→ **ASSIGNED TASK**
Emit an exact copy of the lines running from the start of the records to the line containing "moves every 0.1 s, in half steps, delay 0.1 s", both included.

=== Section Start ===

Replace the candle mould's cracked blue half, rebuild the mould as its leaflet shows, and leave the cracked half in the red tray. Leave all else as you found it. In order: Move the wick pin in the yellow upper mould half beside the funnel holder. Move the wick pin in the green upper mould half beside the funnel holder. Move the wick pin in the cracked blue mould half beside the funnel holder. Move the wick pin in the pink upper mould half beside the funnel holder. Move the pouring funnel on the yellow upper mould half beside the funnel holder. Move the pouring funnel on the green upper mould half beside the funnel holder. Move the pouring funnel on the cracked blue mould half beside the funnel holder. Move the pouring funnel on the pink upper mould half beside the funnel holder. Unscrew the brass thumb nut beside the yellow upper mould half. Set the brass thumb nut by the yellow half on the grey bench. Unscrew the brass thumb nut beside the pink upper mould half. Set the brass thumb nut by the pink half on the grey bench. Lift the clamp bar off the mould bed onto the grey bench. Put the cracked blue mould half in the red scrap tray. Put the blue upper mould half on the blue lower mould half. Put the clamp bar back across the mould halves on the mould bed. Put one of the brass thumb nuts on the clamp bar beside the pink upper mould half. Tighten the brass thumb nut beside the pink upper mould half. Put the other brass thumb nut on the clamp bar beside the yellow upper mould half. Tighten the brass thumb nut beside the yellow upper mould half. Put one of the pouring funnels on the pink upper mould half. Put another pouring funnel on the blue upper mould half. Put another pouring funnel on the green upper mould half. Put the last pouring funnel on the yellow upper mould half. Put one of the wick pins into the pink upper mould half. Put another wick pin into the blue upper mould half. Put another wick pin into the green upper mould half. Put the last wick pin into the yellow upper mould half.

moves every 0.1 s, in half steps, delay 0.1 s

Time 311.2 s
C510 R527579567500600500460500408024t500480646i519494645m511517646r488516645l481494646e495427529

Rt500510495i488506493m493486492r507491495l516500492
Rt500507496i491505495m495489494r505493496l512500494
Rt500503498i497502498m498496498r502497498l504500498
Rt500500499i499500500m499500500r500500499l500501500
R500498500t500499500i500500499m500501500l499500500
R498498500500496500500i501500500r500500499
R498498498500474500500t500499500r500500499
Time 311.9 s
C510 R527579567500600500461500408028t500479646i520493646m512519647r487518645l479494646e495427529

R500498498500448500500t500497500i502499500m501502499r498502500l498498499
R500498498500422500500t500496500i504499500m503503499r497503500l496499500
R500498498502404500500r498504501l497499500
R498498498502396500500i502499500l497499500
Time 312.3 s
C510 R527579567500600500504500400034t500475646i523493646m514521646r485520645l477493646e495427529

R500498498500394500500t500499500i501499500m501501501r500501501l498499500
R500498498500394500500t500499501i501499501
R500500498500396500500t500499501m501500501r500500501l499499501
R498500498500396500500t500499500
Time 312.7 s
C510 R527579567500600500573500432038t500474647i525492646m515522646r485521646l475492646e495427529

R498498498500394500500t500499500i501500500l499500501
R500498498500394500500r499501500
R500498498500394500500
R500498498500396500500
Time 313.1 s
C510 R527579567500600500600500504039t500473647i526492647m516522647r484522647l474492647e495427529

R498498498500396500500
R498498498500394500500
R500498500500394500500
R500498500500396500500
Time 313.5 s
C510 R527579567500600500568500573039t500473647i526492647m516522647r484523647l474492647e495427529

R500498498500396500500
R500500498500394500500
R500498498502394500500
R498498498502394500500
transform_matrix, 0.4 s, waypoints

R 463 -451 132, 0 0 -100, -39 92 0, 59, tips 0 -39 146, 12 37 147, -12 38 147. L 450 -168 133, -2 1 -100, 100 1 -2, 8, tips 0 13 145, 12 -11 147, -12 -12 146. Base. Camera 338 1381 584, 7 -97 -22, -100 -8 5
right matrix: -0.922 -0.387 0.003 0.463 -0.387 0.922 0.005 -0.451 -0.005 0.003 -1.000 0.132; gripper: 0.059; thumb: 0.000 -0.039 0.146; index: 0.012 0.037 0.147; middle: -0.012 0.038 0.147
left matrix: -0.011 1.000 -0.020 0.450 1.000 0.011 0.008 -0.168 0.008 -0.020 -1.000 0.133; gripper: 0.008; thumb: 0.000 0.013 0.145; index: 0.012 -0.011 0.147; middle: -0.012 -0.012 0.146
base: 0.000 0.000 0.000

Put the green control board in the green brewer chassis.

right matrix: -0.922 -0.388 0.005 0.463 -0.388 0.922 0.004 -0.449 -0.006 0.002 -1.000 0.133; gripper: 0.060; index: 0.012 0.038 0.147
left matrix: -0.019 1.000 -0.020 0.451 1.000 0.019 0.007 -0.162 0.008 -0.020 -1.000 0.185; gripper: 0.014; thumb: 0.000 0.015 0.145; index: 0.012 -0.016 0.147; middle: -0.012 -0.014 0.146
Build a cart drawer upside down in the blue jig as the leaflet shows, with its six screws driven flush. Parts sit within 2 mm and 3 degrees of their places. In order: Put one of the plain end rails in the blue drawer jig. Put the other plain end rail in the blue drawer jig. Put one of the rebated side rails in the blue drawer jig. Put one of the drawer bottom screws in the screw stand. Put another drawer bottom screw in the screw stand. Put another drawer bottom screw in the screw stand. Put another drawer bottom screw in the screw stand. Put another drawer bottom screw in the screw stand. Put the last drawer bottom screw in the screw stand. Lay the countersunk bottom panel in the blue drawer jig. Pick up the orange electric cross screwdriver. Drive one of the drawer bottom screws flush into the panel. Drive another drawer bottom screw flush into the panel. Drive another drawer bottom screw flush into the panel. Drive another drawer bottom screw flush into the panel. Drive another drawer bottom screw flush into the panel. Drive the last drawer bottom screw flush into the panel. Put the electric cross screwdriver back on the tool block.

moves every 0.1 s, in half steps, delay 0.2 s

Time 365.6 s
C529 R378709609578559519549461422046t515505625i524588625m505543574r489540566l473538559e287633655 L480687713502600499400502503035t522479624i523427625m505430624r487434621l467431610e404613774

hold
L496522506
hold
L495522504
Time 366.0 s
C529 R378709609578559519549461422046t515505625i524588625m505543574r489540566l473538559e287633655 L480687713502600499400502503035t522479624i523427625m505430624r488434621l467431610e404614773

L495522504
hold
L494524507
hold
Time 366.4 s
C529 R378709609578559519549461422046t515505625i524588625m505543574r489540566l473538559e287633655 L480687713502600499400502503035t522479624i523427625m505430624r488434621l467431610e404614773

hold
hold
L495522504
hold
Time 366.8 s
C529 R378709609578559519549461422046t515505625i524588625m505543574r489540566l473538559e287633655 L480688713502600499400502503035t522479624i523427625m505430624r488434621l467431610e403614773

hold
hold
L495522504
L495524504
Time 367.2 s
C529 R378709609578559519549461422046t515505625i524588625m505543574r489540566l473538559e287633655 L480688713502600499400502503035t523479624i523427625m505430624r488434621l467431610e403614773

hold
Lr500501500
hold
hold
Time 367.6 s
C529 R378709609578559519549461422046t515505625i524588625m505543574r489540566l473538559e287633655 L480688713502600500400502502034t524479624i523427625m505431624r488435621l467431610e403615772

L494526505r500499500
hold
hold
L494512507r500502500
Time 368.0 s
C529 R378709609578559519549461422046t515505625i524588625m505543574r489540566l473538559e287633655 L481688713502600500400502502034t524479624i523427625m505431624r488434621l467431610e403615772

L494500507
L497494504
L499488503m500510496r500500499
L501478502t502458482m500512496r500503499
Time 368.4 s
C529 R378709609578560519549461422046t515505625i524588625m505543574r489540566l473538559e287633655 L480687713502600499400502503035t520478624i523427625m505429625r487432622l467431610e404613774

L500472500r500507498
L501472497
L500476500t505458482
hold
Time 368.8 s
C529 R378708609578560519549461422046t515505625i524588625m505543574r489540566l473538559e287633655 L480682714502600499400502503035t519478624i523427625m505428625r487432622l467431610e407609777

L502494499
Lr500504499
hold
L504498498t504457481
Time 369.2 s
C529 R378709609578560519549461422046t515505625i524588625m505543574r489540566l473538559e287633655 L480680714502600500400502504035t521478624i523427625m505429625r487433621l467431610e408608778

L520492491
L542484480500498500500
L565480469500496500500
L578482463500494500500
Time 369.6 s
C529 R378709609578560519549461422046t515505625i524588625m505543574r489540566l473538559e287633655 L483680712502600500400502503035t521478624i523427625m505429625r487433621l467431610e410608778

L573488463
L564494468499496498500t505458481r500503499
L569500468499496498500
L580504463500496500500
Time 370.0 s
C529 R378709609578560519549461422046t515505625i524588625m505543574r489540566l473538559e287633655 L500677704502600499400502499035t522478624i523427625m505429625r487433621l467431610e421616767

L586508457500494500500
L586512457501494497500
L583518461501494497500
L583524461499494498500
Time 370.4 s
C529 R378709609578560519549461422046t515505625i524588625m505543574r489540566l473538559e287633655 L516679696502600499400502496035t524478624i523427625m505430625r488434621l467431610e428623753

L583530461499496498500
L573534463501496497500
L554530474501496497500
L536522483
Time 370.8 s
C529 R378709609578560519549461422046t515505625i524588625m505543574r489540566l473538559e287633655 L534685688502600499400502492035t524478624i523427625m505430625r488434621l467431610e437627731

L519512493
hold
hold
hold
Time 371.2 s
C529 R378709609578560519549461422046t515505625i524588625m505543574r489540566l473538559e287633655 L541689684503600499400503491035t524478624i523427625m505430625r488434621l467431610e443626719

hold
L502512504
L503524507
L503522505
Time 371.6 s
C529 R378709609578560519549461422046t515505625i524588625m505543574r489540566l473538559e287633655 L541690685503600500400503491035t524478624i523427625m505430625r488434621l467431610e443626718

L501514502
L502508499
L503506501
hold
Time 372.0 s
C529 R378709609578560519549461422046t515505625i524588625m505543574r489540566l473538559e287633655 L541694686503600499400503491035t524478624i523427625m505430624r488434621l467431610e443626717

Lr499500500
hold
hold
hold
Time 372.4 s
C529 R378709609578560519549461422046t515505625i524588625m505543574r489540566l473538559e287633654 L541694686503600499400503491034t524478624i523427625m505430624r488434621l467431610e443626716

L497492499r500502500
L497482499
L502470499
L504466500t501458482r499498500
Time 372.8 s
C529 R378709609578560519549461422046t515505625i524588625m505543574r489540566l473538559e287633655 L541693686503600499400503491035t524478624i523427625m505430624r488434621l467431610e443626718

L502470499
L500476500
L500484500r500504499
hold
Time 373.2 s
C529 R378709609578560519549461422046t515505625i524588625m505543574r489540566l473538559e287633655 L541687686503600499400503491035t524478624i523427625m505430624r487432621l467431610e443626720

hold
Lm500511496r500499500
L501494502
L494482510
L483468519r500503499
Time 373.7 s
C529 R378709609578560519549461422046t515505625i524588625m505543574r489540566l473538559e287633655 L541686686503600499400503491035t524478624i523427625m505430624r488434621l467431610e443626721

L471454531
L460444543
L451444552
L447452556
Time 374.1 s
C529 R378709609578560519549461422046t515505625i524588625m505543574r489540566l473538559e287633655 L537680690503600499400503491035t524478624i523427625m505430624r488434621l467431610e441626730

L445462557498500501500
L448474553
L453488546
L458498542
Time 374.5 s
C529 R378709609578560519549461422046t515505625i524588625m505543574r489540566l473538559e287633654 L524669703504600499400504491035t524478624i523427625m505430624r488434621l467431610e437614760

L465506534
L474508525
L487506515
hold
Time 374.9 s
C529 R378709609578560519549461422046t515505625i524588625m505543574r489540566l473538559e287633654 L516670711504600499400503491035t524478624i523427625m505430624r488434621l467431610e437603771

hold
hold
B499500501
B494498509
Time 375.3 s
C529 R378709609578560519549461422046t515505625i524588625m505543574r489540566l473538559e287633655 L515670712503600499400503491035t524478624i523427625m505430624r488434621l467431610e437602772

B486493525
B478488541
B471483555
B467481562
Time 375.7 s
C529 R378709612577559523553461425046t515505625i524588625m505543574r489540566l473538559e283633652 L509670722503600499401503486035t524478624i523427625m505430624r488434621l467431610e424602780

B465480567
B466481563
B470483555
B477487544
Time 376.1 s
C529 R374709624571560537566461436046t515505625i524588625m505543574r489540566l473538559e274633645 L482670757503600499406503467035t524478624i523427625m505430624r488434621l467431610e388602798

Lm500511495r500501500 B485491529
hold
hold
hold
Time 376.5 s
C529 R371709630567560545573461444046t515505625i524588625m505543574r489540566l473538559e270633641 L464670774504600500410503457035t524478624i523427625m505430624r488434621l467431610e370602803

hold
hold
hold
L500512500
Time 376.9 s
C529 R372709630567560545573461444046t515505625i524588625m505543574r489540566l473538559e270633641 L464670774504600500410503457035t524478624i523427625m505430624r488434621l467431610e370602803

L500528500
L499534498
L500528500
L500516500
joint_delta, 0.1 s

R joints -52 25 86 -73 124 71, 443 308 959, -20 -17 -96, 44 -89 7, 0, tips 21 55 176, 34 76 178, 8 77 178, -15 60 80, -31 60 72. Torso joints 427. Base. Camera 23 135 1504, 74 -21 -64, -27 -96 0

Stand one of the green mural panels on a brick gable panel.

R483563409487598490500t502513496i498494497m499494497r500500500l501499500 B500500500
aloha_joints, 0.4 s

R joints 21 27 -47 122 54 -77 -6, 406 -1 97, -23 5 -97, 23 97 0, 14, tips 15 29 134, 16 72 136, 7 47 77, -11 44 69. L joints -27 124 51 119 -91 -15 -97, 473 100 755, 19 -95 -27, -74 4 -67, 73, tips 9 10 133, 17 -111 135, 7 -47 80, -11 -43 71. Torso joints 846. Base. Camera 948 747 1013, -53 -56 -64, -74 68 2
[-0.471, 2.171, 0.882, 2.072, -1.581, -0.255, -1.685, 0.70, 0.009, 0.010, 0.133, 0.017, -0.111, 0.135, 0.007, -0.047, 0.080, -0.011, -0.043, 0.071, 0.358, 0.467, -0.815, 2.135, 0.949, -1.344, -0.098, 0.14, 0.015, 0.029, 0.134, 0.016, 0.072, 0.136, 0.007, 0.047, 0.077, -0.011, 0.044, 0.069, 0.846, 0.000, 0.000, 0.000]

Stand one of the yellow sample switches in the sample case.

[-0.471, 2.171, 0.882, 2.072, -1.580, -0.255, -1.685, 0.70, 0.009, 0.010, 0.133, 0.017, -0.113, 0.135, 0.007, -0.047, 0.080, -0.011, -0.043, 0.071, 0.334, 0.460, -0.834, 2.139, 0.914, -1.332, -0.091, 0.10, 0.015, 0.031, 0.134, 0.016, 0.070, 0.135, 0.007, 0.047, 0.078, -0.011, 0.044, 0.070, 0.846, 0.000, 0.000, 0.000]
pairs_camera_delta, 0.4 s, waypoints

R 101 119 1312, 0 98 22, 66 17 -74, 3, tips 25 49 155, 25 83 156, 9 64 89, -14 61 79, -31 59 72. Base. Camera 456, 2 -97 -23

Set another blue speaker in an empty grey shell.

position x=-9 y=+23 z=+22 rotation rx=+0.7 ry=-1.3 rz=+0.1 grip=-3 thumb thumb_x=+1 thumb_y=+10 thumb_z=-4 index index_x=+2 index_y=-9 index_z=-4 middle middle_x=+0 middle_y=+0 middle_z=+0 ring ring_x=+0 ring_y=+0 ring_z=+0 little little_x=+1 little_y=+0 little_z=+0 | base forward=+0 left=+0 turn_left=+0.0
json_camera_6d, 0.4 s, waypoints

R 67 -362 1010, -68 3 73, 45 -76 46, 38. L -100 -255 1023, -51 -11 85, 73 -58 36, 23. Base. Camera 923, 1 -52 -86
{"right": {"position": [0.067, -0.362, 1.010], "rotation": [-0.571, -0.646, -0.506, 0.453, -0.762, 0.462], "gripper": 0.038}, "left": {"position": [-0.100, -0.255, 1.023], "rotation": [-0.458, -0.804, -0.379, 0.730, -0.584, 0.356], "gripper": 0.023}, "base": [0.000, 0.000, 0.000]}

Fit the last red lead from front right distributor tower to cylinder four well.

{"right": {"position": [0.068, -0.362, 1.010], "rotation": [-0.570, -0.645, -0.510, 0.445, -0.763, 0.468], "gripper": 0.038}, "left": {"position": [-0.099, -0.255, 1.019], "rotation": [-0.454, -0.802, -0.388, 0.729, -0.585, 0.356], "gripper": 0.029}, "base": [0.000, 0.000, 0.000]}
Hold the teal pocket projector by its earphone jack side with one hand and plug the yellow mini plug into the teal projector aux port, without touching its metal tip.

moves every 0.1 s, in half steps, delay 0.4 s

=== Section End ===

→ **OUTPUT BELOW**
Replace the candle mould's cracked blue half, rebuild the mould as its leaflet shows, and leave the cracked half in the red tray. Leave all else as you found it. In order: Move the wick pin in the yellow upper mould half beside the funnel holder. Move the wick pin in the green upper mould half beside the funnel holder. Move the wick pin in the cracked blue mould half beside the funnel holder. Move the wick pin in the pink upper mould half beside the funnel holder. Move the pouring funnel on the yellow upper mould half beside the funnel holder. Move the pouring funnel on the green upper mould half beside the funnel holder. Move the pouring funnel on the cracked blue mould half beside the funnel holder. Move the pouring funnel on the pink upper mould half beside the funnel holder. Unscrew the brass thumb nut beside the yellow upper mould half. Set the brass thumb nut by the yellow half on the grey bench. Unscrew the brass thumb nut beside the pink upper mould half. Set the brass thumb nut by the pink half on the grey bench. Lift the clamp bar off the mould bed onto the grey bench. Put the cracked blue mould half in the red scrap tray. Put the blue upper mould half on the blue lower mould half. Put the clamp bar back across the mould halves on the mould bed. Put one of the brass thumb nuts on the clamp bar beside the pink upper mould half. Tighten the brass thumb nut beside the pink upper mould half. Put the other brass thumb nut on the clamp bar beside the yellow upper mould half. Tighten the brass thumb nut beside the yellow upper mould half. Put one of the pouring funnels on the pink upper mould half. Put another pouring funnel on the blue upper mould half. Put another pouring funnel on the green upper mould half. Put the last pouring funnel on the yellow upper mould half. Put one of the wick pins into the pink upper mould half. Put another wick pin into the blue upper mould half. Put another wick pin into the green upper mould half. Put the last wick pin into the yellow upper mould half.

moves every 0.1 s, in half steps, delay 0.1 s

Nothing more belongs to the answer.